The Princess, who has a younger sister – Princess Yoko, 38 – said she felt a strong sense of responsibility as a member of the Imperial Family when she first attended New Year’s greetings being offered by Emperor Akihito to the public in 2011.

Members of the imperial family greet well-wishers who gathered at the imperial palace on January 2, 2011 from a balcony. (Kyodo)

“I heard shaking cheers and saw small flags of the rising sun. I felt the weight of the Emperor’s words as some people shed tears. I then realized that I must be a person worthy to stand in such a position,” she said. .

In addition to leading Shinyusha, the princess is also president of the Japan-Turkey Society and honorary patron of the Japan-British Society. Since April, she has been a visiting professor at Ritsumeikan University in Kyoto, western Japan.

“My father always said that his greatest asset was his people, and the same goes for me.

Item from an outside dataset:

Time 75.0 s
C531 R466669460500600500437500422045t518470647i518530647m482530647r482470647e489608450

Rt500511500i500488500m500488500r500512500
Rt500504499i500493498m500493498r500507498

I hope that by engaging with many people through Shinyusha and other activities, more people will be able to understand my ideas.”

While the Princess admitted that it is difficult to hold many positions with the same level of enthusiasm, she also expressed her determination to use her position as a member of the Imperial Family to the benefit of others.

Princess Akiko also stressed the importance of preserving the cultural traditions of the Imperial Household, saying that she learned a lot about the unique words and phrases used in relation to the household and other related knowledge from her grandmother of 99-year-old Princess Yuriko, who is the oldest member of the Imperial family.

“There is meaning behind the culture, and I believe it is my duty as a member of the Imperial Family to continue to document and talk about it,” she said.